Catalase plays a key role in salt stress acclimation induced by hydrogen peroxide pretreatment in maize

Pretreatment in plants is recognized as a valuable strategy to stimulate plant defenses, leading to better plant development. This study evaluated the effects of H2O2 leaf spraying pretreatment on plant growth and investigated the antioxidative mechanisms involved in the response of maize plants to salt stress. It was found that salinity reduced maize seedling growth when compared to control conditions, and H2O2 foliar spraying was effective in minimizing this effect. Analysis of the antioxidative enzymes catalase (EC 1.11.1.6), guaiacol peroxidase (EC 1.11.1.7), ascorbate peroxidase (EC 1.11.1.1) and superoxide dismutase (EC 1.15.1.1) revealed that H2O2 spraying increased antioxidant enzyme activities.

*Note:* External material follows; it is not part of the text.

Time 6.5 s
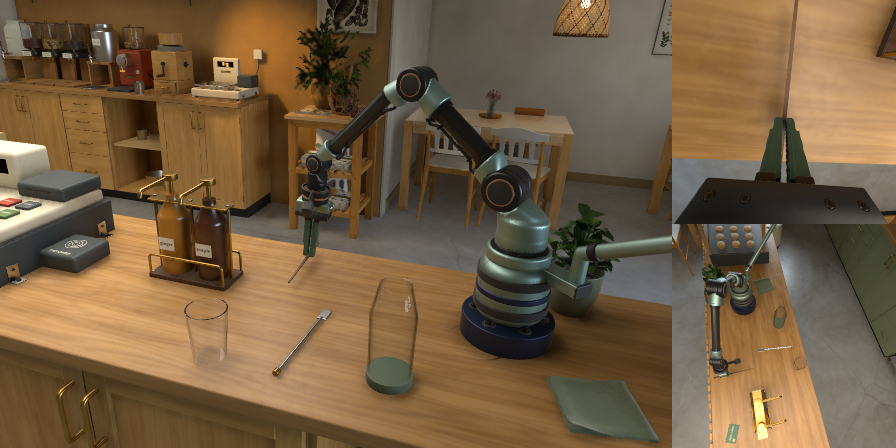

Catalase (CAT) was the most responsive of these enzymes to H2O2, with higher activity early (48 h) in the treatment, while guaiacol peroxidase (GPX) and ascorbate peroxidase (APX) were responsive only at later stages (240 h) of treatment. Increased CAT activity appears linked to gene expression regulation. Lower malondialdehyde levels were detected in plants with higher CAT activity, which may result from the protective function of this enzyme. Overall, we can conclude that pretreatment with H2O2 leaf spraying was able to reduce the deleterious effects of salinity on seedling growth and lipid peroxidation. These responses could be attributed to the ability of H2O2 to induce antioxidant defenses, especially CAT activity.

► H2O2 leaf spraying was effective in minimizing the salt stress negative effects.
► H2O2 leaf spraying stimulated the antioxidant enzymatic system.
► CAT was the main enzyme responsive to H2O2 even under high saline conditions.
► CAT transcript levels were increased in H2O2 treated plants.
► The highest MDA levels were found in plants with lower CAT activity.